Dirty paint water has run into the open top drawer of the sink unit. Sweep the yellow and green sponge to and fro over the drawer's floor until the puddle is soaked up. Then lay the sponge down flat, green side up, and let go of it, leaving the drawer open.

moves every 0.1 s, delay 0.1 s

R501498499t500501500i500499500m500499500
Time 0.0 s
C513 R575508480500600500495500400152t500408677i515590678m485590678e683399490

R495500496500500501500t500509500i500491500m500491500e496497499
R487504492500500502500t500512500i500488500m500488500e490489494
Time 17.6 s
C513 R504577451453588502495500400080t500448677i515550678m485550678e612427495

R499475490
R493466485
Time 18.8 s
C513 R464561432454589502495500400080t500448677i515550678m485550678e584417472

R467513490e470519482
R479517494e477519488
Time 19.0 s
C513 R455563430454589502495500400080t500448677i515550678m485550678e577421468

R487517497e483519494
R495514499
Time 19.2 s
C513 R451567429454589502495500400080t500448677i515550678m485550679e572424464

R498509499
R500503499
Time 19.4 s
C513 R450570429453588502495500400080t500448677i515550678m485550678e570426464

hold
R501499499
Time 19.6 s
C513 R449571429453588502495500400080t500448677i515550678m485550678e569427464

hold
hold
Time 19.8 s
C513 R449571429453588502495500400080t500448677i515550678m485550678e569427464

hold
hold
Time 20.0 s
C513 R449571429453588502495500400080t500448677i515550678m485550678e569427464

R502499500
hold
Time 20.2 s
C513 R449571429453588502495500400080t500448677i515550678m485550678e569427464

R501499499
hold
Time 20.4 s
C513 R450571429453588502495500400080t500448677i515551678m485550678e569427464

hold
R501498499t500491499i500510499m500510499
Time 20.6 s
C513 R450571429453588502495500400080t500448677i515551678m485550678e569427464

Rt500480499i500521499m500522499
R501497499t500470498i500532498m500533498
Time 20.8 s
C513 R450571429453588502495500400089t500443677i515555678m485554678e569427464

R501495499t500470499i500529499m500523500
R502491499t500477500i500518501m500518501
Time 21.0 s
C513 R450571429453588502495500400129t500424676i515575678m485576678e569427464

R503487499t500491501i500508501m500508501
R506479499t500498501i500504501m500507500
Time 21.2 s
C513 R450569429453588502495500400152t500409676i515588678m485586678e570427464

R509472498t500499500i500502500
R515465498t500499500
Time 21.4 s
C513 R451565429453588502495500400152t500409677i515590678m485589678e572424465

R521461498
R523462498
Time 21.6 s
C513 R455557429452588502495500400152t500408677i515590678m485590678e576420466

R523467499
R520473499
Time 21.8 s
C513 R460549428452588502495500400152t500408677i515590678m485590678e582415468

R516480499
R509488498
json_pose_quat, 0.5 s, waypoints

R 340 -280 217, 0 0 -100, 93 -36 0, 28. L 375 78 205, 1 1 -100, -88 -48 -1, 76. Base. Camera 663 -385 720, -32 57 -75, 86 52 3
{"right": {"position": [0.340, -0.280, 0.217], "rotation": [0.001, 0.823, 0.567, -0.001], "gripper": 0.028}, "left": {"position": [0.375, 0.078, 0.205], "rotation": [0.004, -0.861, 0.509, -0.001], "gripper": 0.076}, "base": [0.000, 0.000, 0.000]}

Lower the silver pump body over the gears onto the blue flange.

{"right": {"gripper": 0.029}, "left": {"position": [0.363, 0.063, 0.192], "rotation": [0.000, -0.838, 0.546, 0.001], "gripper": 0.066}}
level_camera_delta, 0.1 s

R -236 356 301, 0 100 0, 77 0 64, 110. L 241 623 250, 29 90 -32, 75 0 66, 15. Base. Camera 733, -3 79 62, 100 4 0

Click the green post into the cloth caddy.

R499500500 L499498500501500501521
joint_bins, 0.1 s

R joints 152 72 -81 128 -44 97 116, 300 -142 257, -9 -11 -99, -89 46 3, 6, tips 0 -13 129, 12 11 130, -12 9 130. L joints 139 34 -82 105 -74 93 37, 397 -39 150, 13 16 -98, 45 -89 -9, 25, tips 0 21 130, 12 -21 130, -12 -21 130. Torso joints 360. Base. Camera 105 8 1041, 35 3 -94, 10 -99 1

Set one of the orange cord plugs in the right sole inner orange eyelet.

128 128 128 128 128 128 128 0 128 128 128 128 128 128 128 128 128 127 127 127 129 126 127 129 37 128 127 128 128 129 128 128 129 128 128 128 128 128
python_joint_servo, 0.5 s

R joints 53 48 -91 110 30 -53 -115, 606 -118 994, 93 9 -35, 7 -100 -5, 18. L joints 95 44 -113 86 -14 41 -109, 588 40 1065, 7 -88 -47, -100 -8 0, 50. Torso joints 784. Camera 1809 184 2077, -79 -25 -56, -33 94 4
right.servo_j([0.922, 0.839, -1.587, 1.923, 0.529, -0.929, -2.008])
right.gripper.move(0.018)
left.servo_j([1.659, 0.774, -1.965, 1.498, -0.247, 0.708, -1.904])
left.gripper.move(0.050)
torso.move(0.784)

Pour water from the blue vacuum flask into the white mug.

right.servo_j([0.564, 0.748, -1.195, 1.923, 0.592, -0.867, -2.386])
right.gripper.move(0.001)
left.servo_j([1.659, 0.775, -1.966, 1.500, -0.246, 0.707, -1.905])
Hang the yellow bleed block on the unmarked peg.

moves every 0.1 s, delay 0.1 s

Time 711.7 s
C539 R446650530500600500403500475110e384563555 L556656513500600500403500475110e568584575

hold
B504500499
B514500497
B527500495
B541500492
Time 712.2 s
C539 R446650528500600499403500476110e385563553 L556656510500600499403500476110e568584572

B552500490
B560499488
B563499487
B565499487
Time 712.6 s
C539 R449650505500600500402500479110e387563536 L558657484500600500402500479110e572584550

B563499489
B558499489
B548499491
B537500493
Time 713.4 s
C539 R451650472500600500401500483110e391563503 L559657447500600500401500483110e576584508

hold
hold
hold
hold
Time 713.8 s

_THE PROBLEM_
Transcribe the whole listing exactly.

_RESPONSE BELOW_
Dirty paint water has run into the open top drawer of the sink unit. Sweep the yellow and green sponge to and fro over the drawer's floor until the puddle is soaked up. Then lay the sponge down flat, green side up, and let go of it, leaving the drawer open.

moves every 0.1 s, delay 0.1 s

R501498499t500501500i500499500m500499500
Time 0.0 s
C513 R575508480500600500495500400152t500408677i515590678m485590678e683399490

R495500496500500501500t500509500i500491500m500491500e496497499
R487504492500500502500t500512500i500488500m500488500e490489494
Time 17.6 s
C513 R504577451453588502495500400080t500448677i515550678m485550678e612427495

R499475490
R493466485
Time 18.8 s
C513 R464561432454589502495500400080t500448677i515550678m485550678e584417472

R467513490e470519482
R479517494e477519488
Time 19.0 s
C513 R455563430454589502495500400080t500448677i515550678m485550678e577421468

R487517497e483519494
R495514499
Time 19.2 s
C513 R451567429454589502495500400080t500448677i515550678m485550679e572424464

R498509499
R500503499
Time 19.4 s
C513 R450570429453588502495500400080t500448677i515550678m485550678e570426464

hold
R501499499
Time 19.6 s
C513 R449571429453588502495500400080t500448677i515550678m485550678e569427464

hold
hold
Time 19.8 s
C513 R449571429453588502495500400080t500448677i515550678m485550678e569427464

hold
hold
Time 20.0 s
C513 R449571429453588502495500400080t500448677i515550678m485550678e569427464

R502499500
hold
Time 20.2 s
C513 R449571429453588502495500400080t500448677i515550678m485550678e569427464

R501499499
hold
Time 20.4 s
C513 R450571429453588502495500400080t500448677i515551678m485550678e569427464

hold
R501498499t500491499i500510499m500510499
Time 20.6 s
C513 R450571429453588502495500400080t500448677i515551678m485550678e569427464

Rt500480499i500521499m500522499
R501497499t500470498i500532498m500533498
Time 20.8 s
C513 R450571429453588502495500400089t500443677i515555678m485554678e569427464

R501495499t500470499i500529499m500523500
R502491499t500477500i500518501m500518501
Time 21.0 s
C513 R450571429453588502495500400129t500424676i515575678m485576678e569427464

R503487499t500491501i500508501m500508501
R506479499t500498501i500504501m500507500
Time 21.2 s
C513 R450569429453588502495500400152t500409676i515588678m485586678e570427464

R509472498t500499500i500502500
R515465498t500499500
Time 21.4 s
C513 R451565429453588502495500400152t500409677i515590678m485589678e572424465

R521461498
R523462498
Time 21.6 s
C513 R455557429452588502495500400152t500408677i515590678m485590678e576420466

R523467499
R520473499
Time 21.8 s
C513 R460549428452588502495500400152t500408677i515590678m485590678e582415468

R516480499
R509488498
json_pose_quat, 0.5 s, waypoints

R 340 -280 217, 0 0 -100, 93 -36 0, 28. L 375 78 205, 1 1 -100, -88 -48 -1, 76. Base. Camera 663 -385 720, -32 57 -75, 86 52 3
{"right": {"position": [0.340, -0.280, 0.217], "rotation": [0.001, 0.823, 0.567, -0.001], "gripper": 0.028}, "left": {"position": [0.375, 0.078, 0.205], "rotation": [0.004, -0.861, 0.509, -0.001], "gripper": 0.076}, "base": [0.000, 0.000, 0.000]}

Lower the silver pump body over the gears onto the blue flange.

{"right": {"gripper": 0.029}, "left": {"position": [0.363, 0.063, 0.192], "rotation": [0.000, -0.838, 0.546, 0.001], "gripper": 0.066}}
level_camera_delta, 0.1 s

R -236 356 301, 0 100 0, 77 0 64, 110. L 241 623 250, 29 90 -32, 75 0 66, 15. Base. Camera 733, -3 79 62, 100 4 0

Click the green post into the cloth caddy.

R499500500 L499498500501500501521
joint_bins, 0.1 s

R joints 152 72 -81 128 -44 97 116, 300 -142 257, -9 -11 -99, -89 46 3, 6, tips 0 -13 129, 12 11 130, -12 9 130. L joints 139 34 -82 105 -74 93 37, 397 -39 150, 13 16 -98, 45 -89 -9, 25, tips 0 21 130, 12 -21 130, -12 -21 130. Torso joints 360. Base. Camera 105 8 1041, 35 3 -94, 10 -99 1

Set one of the orange cord plugs in the right sole inner orange eyelet.

128 128 128 128 128 128 128 0 128 128 128 128 128 128 128 128 128 127 127 127 129 126 127 129 37 128 127 128 128 129 128 128 129 128 128 128 128 128
python_joint_servo, 0.5 s

R joints 53 48 -91 110 30 -53 -115, 606 -118 994, 93 9 -35, 7 -100 -5, 18. L joints 95 44 -113 86 -14 41 -109, 588 40 1065, 7 -88 -47, -100 -8 0, 50. Torso joints 784. Camera 1809 184 2077, -79 -25 -56, -33 94 4
right.servo_j([0.922, 0.839, -1.587, 1.923, 0.529, -0.929, -2.008])
right.gripper.move(0.018)
left.servo_j([1.659, 0.774, -1.965, 1.498, -0.247, 0.708, -1.904])
left.gripper.move(0.050)
torso.move(0.784)

Pour water from the blue vacuum flask into the white mug.

right.servo_j([0.564, 0.748, -1.195, 1.923, 0.592, -0.867, -2.386])
right.gripper.move(0.001)
left.servo_j([1.659, 0.775, -1.966, 1.500, -0.246, 0.707, -1.905])
Hang the yellow bleed block on the unmarked peg.

moves every 0.1 s, delay 0.1 s

Time 711.7 s
C539 R446650530500600500403500475110e384563555 L556656513500600500403500475110e568584575

hold
B504500499
B514500497
B527500495
B541500492
Time 712.2 s
C539 R446650528500600499403500476110e385563553 L556656510500600499403500476110e568584572

B552500490
B560499488
B563499487
B565499487
Time 712.6 s
C539 R449650505500600500402500479110e387563536 L558657484500600500402500479110e572584550

B563499489
B558499489
B548499491
B537500493
Time 713.4 s
C539 R451650472500600500401500483110e391563503 L559657447500600500401500483110e576584508

hold
hold
hold
hold
Time 713.8 s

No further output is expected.